Analysis and prediction for the housing market prices using Cross Validation and Grid Search in several regression models
In this article, I analyze the factors related to housing prices in Melbourne and perform the predictions for the housing prices using several machine learning techniques. The models used in this analysis are Linear Regression, Ridge Regression, K-Nearest Neighbors (hereafter, KNN), and Decision Tree.

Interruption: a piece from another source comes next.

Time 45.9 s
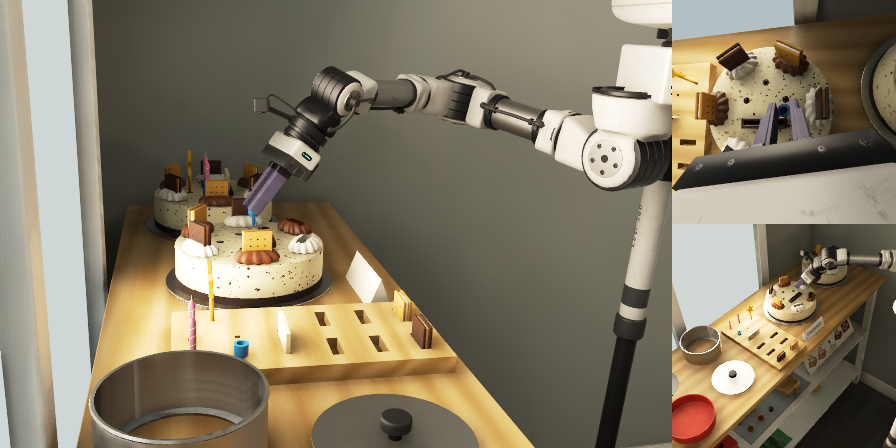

Using the methods of the Cross Validation and Grid Search techniques, I find the optimal values for hyper parameters in each model, and compare the results to find the best machine learning model to predict the housing prices in Melbourne.
- Install Python 3.
- Install Jupyter Notebook.
- Install the Python requirements with
pip install -r requirements.txt. - Save
settings.pyin your computer and create a new PATH system variable to locate the folder where thesettings.pyis saved.- In order to draw the melbourne housing map using gmplot, you have to create
private.pyfile containing a lineAPI_KEY = "your own api_key". Then, save this file in the same folder as wheresettings.pyis.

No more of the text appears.